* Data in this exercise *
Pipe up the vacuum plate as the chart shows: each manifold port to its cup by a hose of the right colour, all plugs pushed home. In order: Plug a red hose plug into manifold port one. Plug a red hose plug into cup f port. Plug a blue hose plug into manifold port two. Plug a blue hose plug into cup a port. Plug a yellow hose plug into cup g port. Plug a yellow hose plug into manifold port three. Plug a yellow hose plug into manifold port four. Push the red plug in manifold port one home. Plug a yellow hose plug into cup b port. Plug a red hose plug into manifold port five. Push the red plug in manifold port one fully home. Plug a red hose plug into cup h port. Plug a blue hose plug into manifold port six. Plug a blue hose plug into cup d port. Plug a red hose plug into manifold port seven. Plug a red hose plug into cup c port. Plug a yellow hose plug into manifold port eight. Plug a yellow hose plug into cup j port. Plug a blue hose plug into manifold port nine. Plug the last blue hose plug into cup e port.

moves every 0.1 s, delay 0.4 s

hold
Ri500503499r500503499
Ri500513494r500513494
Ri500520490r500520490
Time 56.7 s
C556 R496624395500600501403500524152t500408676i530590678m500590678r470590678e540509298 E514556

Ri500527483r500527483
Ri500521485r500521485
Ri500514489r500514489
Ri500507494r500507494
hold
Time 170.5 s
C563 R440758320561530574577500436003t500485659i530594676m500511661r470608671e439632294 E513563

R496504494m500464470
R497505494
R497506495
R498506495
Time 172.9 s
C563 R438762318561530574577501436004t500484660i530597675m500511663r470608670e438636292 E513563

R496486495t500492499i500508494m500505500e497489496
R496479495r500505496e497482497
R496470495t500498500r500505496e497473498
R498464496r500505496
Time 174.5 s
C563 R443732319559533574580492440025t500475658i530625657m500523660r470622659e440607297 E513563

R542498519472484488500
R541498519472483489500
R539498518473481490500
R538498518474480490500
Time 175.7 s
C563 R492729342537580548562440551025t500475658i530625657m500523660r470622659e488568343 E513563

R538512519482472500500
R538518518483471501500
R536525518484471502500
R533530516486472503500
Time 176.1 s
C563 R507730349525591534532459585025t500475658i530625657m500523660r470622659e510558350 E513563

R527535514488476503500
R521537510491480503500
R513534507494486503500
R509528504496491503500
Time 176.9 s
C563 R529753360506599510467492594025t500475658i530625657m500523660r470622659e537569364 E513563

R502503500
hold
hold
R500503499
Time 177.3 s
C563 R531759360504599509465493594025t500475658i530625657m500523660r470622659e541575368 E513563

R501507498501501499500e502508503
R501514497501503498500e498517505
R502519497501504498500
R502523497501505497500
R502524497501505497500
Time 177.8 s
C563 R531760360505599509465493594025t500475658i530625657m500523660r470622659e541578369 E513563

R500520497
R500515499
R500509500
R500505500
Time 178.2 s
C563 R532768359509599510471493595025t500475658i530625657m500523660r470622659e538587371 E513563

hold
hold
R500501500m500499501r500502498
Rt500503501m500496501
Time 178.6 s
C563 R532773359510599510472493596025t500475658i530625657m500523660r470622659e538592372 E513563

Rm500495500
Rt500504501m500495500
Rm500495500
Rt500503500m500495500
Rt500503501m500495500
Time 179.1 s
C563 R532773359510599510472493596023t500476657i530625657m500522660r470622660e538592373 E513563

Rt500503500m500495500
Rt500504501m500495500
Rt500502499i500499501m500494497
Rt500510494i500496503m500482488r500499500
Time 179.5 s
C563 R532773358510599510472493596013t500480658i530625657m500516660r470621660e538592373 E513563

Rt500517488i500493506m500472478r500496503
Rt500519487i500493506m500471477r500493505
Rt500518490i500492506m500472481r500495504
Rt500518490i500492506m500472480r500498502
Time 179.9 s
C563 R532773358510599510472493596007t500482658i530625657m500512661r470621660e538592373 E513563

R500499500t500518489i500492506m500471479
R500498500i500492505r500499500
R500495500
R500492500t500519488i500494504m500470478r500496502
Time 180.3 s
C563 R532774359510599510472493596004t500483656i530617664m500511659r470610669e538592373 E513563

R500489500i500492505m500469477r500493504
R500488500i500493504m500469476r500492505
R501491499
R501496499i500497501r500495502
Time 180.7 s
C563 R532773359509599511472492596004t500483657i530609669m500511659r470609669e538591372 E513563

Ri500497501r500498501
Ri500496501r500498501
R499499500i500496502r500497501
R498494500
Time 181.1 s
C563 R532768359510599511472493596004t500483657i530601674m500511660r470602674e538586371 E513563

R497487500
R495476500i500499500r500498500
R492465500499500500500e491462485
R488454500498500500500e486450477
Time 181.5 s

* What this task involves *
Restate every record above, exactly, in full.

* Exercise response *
Pipe up the vacuum plate as the chart shows: each manifold port to its cup by a hose of the right colour, all plugs pushed home. In order: Plug a red hose plug into manifold port one. Plug a red hose plug into cup f port. Plug a blue hose plug into manifold port two. Plug a blue hose plug into cup a port. Plug a yellow hose plug into cup g port. Plug a yellow hose plug into manifold port three. Plug a yellow hose plug into manifold port four. Push the red plug in manifold port one home. Plug a yellow hose plug into cup b port. Plug a red hose plug into manifold port five. Push the red plug in manifold port one fully home. Plug a red hose plug into cup h port. Plug a blue hose plug into manifold port six. Plug a blue hose plug into cup d port. Plug a red hose plug into manifold port seven. Plug a red hose plug into cup c port. Plug a yellow hose plug into manifold port eight. Plug a yellow hose plug into cup j port. Plug a blue hose plug into manifold port nine. Plug the last blue hose plug into cup e port.

moves every 0.1 s, delay 0.4 s

hold
Ri500503499r500503499
Ri500513494r500513494
Ri500520490r500520490
Time 56.7 s
C556 R496624395500600501403500524152t500408676i530590678m500590678r470590678e540509298 E514556

Ri500527483r500527483
Ri500521485r500521485
Ri500514489r500514489
Ri500507494r500507494
hold
Time 170.5 s
C563 R440758320561530574577500436003t500485659i530594676m500511661r470608671e439632294 E513563

R496504494m500464470
R497505494
R497506495
R498506495
Time 172.9 s
C563 R438762318561530574577501436004t500484660i530597675m500511663r470608670e438636292 E513563

R496486495t500492499i500508494m500505500e497489496
R496479495r500505496e497482497
R496470495t500498500r500505496e497473498
R498464496r500505496
Time 174.5 s
C563 R443732319559533574580492440025t500475658i530625657m500523660r470622659e440607297 E513563

R542498519472484488500
R541498519472483489500
R539498518473481490500
R538498518474480490500
Time 175.7 s
C563 R492729342537580548562440551025t500475658i530625657m500523660r470622659e488568343 E513563

R538512519482472500500
R538518518483471501500
R536525518484471502500
R533530516486472503500
Time 176.1 s
C563 R507730349525591534532459585025t500475658i530625657m500523660r470622659e510558350 E513563

R527535514488476503500
R521537510491480503500
R513534507494486503500
R509528504496491503500
Time 176.9 s
C563 R529753360506599510467492594025t500475658i530625657m500523660r470622659e537569364 E513563

R502503500
hold
hold
R500503499
Time 177.3 s
C563 R531759360504599509465493594025t500475658i530625657m500523660r470622659e541575368 E513563

R501507498501501499500e502508503
R501514497501503498500e498517505
R502519497501504498500
R502523497501505497500
R502524497501505497500
Time 177.8 s
C563 R531760360505599509465493594025t500475658i530625657m500523660r470622659e541578369 E513563

R500520497
R500515499
R500509500
R500505500
Time 178.2 s
C563 R532768359509599510471493595025t500475658i530625657m500523660r470622659e538587371 E513563

hold
hold
R500501500m500499501r500502498
Rt500503501m500496501
Time 178.6 s
C563 R532773359510599510472493596025t500475658i530625657m500523660r470622659e538592372 E513563

Rm500495500
Rt500504501m500495500
Rm500495500
Rt500503500m500495500
Rt500503501m500495500
Time 179.1 s
C563 R532773359510599510472493596023t500476657i530625657m500522660r470622660e538592373 E513563

Rt500503500m500495500
Rt500504501m500495500
Rt500502499i500499501m500494497
Rt500510494i500496503m500482488r500499500
Time 179.5 s
C563 R532773358510599510472493596013t500480658i530625657m500516660r470621660e538592373 E513563

Rt500517488i500493506m500472478r500496503
Rt500519487i500493506m500471477r500493505
Rt500518490i500492506m500472481r500495504
Rt500518490i500492506m500472480r500498502
Time 179.9 s
C563 R532773358510599510472493596007t500482658i530625657m500512661r470621660e538592373 E513563

R500499500t500518489i500492506m500471479
R500498500i500492505r500499500
R500495500
R500492500t500519488i500494504m500470478r500496502
Time 180.3 s
C563 R532774359510599510472493596004t500483656i530617664m500511659r470610669e538592373 E513563

R500489500i500492505m500469477r500493504
R500488500i500493504m500469476r500492505
R501491499
R501496499i500497501r500495502
Time 180.7 s
C563 R532773359509599511472492596004t500483657i530609669m500511659r470609669e538591372 E513563

Ri500497501r500498501
Ri500496501r500498501
R499499500i500496502r500497501
R498494500
Time 181.1 s
C563 R532768359510599511472493596004t500483657i530601674m500511660r470602674e538586371 E513563

R497487500
R495476500i500499500r500498500
R492465500499500500500e491462485
R488454500498500500500e486450477
Time 181.5 s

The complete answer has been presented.